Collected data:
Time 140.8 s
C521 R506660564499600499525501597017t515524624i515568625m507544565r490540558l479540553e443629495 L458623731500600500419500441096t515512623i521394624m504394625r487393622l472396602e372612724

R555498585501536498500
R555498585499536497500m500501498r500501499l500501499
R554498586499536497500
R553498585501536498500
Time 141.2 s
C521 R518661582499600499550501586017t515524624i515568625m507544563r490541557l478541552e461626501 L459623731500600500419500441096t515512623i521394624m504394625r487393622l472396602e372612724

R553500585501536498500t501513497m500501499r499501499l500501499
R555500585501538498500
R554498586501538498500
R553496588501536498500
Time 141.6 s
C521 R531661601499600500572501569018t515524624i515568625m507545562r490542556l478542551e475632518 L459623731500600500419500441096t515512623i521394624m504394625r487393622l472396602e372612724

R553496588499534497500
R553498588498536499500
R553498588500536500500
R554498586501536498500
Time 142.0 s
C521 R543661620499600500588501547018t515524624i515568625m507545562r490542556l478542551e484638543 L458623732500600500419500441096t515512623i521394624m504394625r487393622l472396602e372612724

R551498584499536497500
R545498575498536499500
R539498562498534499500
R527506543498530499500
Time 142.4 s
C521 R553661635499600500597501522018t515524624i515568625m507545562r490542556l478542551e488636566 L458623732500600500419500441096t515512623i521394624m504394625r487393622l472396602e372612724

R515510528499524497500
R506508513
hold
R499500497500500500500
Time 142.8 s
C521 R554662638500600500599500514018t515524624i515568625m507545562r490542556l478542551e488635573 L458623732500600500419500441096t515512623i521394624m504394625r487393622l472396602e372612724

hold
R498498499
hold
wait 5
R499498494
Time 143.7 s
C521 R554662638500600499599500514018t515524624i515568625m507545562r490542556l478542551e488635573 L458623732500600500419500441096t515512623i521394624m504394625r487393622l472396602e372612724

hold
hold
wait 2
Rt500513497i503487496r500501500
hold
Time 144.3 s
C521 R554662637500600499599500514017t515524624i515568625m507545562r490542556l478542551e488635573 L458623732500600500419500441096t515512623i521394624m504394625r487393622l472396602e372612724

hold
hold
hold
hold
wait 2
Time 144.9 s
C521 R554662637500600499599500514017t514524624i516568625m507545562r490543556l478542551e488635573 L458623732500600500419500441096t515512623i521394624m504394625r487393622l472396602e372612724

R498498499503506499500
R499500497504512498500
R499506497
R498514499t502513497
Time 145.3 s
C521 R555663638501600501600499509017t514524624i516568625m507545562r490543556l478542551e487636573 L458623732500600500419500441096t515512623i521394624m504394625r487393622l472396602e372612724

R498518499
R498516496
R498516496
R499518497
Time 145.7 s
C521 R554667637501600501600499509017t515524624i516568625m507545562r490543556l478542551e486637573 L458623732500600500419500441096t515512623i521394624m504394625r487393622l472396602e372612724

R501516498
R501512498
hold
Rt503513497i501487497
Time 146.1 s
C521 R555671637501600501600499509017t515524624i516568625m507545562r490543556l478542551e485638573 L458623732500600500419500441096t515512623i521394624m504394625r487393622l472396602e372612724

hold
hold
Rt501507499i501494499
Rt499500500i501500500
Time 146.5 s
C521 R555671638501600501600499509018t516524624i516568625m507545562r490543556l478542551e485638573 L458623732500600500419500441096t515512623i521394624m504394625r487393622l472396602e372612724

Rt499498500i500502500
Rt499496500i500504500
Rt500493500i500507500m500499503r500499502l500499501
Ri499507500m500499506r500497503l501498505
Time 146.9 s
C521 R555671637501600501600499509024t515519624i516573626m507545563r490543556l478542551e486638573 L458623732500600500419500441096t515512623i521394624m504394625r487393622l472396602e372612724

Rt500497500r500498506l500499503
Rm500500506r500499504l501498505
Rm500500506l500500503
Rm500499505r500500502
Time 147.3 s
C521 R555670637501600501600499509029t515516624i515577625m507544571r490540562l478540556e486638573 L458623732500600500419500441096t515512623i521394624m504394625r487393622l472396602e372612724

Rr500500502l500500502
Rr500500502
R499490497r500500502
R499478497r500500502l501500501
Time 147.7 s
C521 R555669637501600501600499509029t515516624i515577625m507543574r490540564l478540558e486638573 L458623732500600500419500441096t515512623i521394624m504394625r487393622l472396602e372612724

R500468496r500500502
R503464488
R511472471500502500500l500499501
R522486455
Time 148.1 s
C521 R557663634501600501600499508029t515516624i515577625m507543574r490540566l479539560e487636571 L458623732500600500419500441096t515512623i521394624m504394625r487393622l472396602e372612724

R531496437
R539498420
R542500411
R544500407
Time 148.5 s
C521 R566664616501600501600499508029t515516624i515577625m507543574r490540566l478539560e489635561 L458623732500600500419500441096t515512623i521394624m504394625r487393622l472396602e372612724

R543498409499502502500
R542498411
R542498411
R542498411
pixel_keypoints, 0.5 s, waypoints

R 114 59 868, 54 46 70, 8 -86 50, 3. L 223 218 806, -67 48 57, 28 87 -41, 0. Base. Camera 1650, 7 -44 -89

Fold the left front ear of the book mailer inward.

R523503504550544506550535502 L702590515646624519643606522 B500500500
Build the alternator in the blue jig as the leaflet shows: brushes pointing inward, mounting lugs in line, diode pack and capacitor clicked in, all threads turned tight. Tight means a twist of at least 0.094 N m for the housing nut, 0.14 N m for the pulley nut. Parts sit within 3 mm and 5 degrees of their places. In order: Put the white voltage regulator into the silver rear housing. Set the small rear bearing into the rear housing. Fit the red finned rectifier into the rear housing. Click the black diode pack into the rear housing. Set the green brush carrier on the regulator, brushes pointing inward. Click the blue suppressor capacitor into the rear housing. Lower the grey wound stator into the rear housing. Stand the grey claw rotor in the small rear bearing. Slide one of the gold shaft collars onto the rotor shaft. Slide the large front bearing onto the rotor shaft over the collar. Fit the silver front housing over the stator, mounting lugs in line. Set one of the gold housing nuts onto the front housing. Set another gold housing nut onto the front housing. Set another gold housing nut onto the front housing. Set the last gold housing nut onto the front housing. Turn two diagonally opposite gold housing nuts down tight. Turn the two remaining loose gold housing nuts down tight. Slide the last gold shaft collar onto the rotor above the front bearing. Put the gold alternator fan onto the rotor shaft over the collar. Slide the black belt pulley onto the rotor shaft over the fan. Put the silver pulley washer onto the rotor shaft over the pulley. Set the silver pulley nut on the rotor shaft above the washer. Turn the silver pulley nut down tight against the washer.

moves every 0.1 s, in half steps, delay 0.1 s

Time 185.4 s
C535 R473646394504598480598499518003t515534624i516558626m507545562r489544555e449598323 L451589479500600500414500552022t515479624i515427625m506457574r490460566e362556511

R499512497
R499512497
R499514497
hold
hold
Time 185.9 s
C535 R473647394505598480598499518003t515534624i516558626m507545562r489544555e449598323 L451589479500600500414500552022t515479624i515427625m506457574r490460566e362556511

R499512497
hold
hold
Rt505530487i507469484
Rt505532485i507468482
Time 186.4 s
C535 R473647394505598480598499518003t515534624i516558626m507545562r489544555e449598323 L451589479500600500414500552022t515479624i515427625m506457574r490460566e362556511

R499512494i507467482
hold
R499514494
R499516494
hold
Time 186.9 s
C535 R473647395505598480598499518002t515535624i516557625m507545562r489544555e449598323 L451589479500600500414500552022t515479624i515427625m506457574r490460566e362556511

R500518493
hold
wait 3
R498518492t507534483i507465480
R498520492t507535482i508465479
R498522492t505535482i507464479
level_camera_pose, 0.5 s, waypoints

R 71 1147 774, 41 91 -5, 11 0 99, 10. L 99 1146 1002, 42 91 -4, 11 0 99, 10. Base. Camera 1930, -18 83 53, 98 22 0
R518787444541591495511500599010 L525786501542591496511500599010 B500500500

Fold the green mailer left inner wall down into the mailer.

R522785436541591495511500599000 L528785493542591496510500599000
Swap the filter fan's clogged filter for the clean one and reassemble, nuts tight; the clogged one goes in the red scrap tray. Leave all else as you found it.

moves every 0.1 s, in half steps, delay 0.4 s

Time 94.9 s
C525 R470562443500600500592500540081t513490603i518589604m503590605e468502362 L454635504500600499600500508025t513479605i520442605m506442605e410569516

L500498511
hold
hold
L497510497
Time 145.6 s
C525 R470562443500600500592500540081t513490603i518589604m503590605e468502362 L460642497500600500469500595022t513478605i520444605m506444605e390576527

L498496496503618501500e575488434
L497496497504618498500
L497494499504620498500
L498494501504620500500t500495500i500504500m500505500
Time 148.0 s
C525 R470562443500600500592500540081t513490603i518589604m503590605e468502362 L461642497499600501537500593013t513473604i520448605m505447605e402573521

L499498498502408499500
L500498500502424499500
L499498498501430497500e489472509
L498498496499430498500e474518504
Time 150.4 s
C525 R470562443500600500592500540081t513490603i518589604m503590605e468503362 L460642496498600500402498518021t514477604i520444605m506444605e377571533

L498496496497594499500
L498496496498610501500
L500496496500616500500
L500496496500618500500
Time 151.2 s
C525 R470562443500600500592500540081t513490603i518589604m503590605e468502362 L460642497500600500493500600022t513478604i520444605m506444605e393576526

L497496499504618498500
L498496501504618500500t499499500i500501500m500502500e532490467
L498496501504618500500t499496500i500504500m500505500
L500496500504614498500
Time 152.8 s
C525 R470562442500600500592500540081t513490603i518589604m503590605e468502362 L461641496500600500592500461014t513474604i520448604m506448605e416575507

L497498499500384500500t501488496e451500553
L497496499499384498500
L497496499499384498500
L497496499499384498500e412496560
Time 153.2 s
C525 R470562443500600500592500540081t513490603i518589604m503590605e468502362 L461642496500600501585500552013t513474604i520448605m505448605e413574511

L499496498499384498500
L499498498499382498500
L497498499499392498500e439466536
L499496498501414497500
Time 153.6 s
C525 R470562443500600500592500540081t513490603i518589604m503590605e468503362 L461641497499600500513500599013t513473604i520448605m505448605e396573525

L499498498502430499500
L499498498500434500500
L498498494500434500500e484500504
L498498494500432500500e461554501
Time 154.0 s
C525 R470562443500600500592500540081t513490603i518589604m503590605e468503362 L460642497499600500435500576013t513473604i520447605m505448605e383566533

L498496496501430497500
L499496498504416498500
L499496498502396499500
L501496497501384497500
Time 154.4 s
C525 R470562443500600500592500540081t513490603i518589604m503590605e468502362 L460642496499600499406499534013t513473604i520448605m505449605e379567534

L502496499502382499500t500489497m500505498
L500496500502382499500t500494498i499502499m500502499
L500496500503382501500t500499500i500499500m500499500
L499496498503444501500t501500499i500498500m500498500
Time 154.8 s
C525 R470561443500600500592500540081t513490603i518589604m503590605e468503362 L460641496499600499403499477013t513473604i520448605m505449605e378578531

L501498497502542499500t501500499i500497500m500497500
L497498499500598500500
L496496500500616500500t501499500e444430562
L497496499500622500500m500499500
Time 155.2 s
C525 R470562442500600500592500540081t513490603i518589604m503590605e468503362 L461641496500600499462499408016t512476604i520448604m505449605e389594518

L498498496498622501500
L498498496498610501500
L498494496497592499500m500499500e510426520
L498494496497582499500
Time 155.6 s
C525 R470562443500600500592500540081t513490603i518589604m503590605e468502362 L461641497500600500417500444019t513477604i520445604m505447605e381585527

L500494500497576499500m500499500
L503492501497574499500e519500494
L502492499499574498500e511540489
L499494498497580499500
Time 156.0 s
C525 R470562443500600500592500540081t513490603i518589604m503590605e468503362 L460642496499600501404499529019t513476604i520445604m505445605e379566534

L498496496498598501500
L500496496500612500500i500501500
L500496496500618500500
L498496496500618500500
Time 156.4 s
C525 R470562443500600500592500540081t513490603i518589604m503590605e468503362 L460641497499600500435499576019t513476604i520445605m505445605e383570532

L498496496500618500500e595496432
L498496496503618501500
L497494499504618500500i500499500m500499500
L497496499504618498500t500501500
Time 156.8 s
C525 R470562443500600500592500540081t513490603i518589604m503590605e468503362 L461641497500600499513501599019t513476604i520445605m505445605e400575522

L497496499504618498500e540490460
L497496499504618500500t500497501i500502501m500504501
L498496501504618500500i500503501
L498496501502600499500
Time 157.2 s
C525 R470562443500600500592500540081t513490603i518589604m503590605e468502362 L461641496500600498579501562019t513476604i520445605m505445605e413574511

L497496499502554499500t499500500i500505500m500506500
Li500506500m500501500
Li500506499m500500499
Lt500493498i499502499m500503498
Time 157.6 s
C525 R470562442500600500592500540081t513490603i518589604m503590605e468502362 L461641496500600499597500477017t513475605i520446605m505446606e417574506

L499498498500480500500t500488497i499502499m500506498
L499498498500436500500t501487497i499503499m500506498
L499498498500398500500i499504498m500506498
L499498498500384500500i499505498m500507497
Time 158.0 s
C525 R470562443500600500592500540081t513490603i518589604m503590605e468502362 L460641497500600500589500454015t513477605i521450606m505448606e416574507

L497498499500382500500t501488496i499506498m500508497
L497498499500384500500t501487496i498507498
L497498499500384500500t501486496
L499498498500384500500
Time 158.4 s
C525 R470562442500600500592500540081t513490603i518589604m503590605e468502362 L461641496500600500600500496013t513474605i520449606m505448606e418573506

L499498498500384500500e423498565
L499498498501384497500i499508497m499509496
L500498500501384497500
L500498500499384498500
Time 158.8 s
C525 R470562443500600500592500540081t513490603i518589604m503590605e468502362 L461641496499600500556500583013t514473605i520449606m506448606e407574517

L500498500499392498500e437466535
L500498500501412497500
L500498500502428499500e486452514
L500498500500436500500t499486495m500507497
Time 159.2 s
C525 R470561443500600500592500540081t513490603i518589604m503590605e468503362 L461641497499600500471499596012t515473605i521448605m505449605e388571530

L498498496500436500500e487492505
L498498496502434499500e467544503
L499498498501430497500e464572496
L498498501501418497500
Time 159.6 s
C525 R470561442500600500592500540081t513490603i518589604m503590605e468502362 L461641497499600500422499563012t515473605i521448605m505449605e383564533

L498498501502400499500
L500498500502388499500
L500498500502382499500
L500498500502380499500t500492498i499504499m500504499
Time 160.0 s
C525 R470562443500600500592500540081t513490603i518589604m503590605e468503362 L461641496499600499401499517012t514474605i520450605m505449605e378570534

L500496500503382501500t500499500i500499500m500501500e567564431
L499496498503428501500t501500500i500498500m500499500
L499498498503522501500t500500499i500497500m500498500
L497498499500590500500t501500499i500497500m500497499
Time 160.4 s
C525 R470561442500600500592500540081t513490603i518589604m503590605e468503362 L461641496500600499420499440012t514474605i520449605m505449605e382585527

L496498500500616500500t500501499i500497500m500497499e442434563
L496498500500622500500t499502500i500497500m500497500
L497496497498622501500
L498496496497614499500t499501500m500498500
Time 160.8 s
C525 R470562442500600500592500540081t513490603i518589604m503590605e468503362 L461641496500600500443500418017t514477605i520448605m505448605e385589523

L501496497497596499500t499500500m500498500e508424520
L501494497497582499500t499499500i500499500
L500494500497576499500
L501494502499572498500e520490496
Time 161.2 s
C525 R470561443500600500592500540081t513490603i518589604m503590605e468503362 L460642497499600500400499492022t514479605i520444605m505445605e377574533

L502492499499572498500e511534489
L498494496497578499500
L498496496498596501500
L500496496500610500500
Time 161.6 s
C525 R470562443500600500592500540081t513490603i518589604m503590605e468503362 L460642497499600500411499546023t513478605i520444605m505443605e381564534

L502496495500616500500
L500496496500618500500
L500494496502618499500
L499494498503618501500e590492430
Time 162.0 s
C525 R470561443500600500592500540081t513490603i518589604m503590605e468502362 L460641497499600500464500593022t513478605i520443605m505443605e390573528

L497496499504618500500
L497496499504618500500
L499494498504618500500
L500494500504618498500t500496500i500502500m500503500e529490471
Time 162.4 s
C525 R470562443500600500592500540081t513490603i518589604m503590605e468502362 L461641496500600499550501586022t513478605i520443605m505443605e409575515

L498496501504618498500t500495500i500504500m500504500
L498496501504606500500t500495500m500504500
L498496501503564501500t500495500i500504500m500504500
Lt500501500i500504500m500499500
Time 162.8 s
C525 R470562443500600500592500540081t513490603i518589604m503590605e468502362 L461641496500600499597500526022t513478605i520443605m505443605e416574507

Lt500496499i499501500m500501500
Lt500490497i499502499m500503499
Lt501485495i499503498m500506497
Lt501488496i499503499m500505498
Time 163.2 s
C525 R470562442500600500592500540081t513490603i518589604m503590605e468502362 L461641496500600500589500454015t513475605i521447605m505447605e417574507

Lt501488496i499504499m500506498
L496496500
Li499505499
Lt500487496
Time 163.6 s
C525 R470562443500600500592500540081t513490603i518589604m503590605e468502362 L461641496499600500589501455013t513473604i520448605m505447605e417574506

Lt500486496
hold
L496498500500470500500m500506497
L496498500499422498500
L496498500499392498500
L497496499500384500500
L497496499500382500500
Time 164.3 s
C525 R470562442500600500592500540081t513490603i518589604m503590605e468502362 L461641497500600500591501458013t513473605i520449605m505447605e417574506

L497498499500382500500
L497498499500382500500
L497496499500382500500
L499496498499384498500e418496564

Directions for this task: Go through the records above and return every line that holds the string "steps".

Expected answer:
moves every 0.1 s, in half steps, delay 0.1 s
moves every 0.1 s, in half steps, delay 0.4 s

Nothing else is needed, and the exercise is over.